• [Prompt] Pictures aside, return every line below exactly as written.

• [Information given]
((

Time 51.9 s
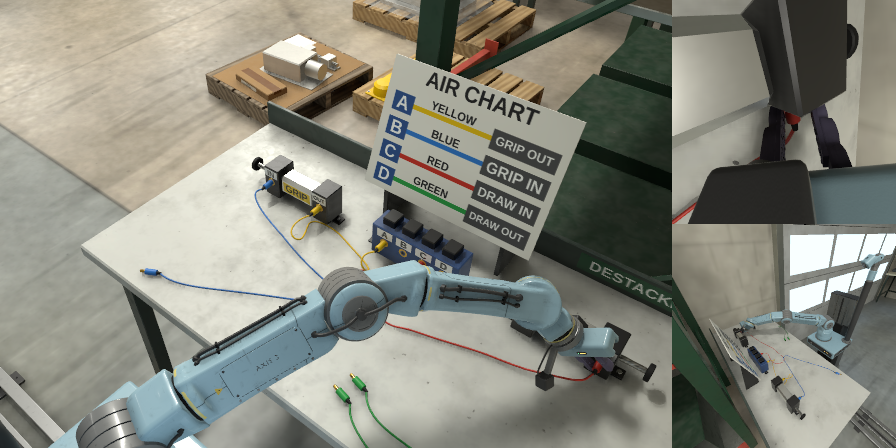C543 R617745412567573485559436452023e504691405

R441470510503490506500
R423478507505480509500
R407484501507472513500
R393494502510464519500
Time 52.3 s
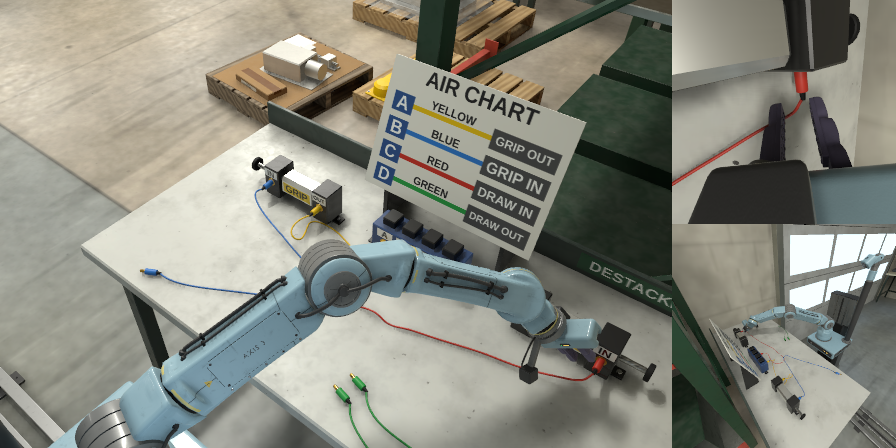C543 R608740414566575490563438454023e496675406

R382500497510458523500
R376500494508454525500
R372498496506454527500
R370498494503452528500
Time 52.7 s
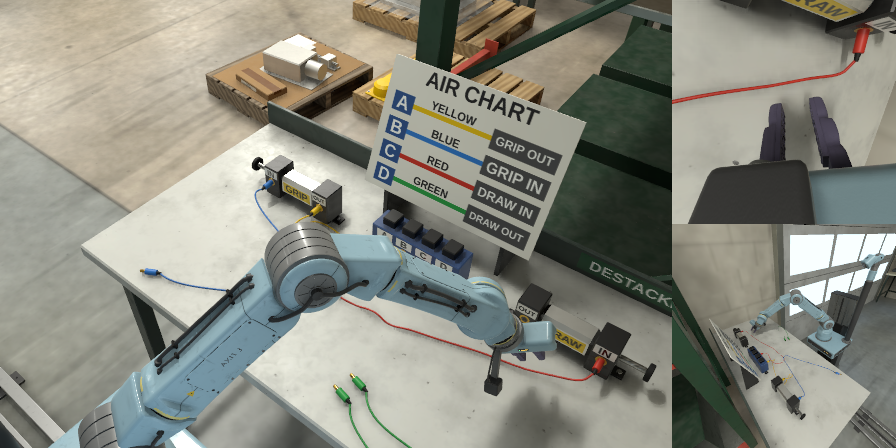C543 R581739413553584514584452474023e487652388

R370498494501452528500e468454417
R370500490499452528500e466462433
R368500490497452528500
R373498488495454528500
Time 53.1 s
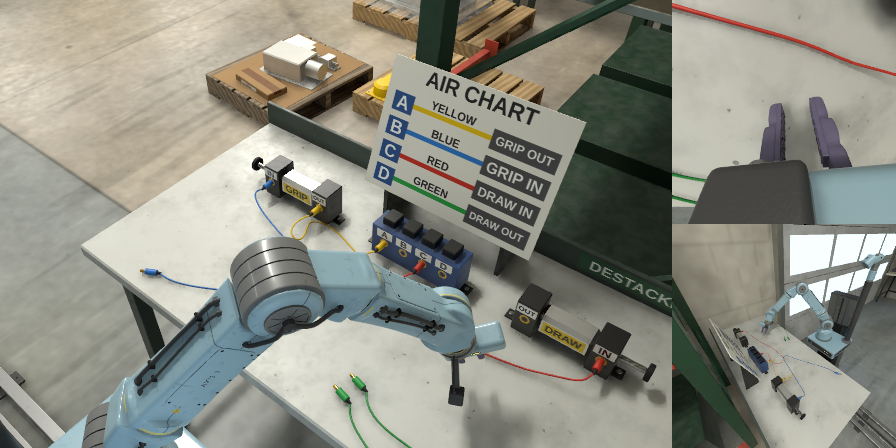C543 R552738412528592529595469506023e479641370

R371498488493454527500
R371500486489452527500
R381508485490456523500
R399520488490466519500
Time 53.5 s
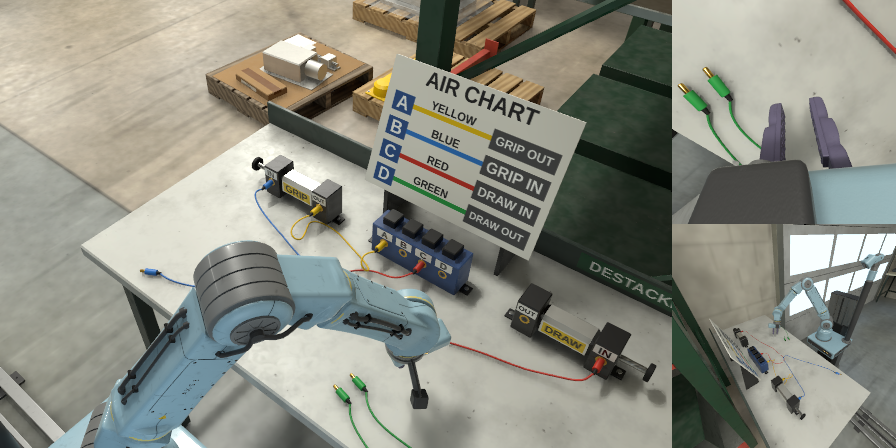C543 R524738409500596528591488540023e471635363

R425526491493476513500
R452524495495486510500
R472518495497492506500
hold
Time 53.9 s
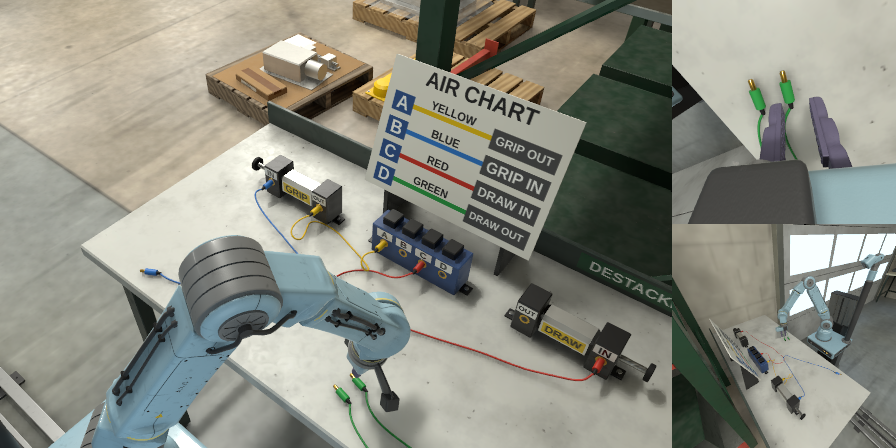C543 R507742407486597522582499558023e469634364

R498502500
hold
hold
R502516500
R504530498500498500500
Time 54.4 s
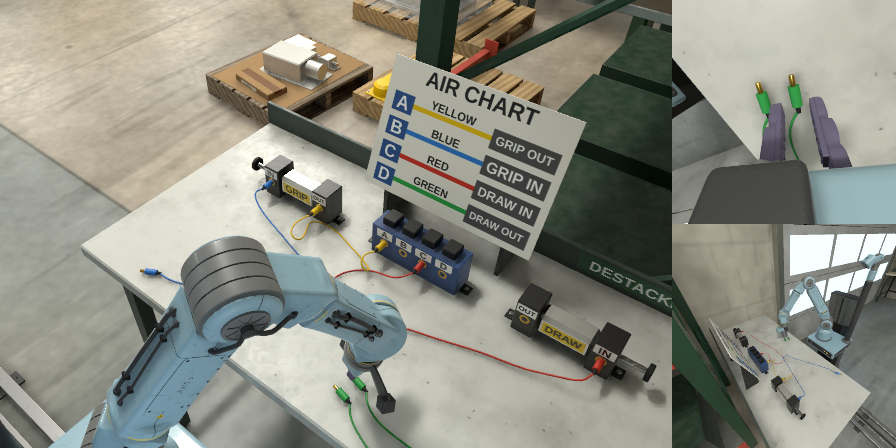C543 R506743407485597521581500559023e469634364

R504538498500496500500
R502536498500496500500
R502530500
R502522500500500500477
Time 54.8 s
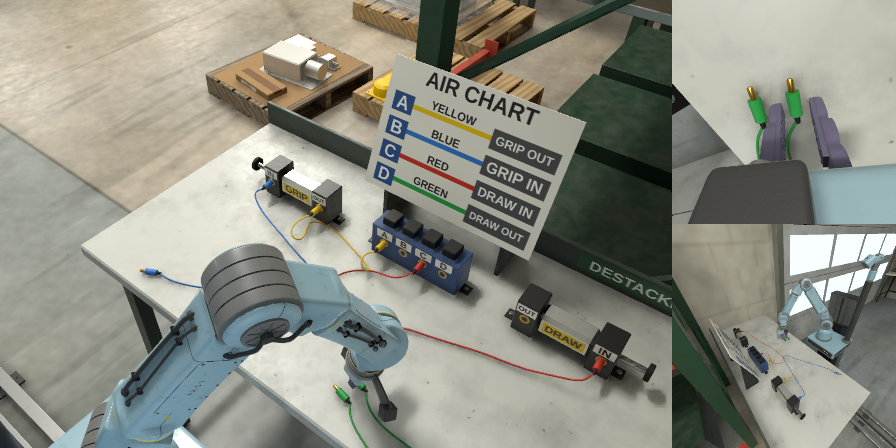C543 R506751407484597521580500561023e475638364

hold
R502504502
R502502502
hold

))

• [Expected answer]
Time 51.9 s
C543 R617745412567573485559436452023e504691405

R441470510503490506500
R423478507505480509500
R407484501507472513500
R393494502510464519500
Time 52.3 s
C543 R608740414566575490563438454023e496675406

R382500497510458523500
R376500494508454525500
R372498496506454527500
R370498494503452528500
Time 52.7 s
C543 R581739413553584514584452474023e487652388

R370498494501452528500e468454417
R370500490499452528500e466462433
R368500490497452528500
R373498488495454528500
Time 53.1 s
C543 R552738412528592529595469506023e479641370

R371498488493454527500
R371500486489452527500
R381508485490456523500
R399520488490466519500
Time 53.5 s
C543 R524738409500596528591488540023e471635363

R425526491493476513500
R452524495495486510500
R472518495497492506500
hold
Time 53.9 s
C543 R507742407486597522582499558023e469634364

R498502500
hold
hold
R502516500
R504530498500498500500
Time 54.4 s
C543 R506743407485597521581500559023e469634364

R504538498500496500500
R502536498500496500500
R502530500
R502522500500500500477
Time 54.8 s
C543 R506751407484597521580500561023e475638364

hold
R502504502
R502502502
hold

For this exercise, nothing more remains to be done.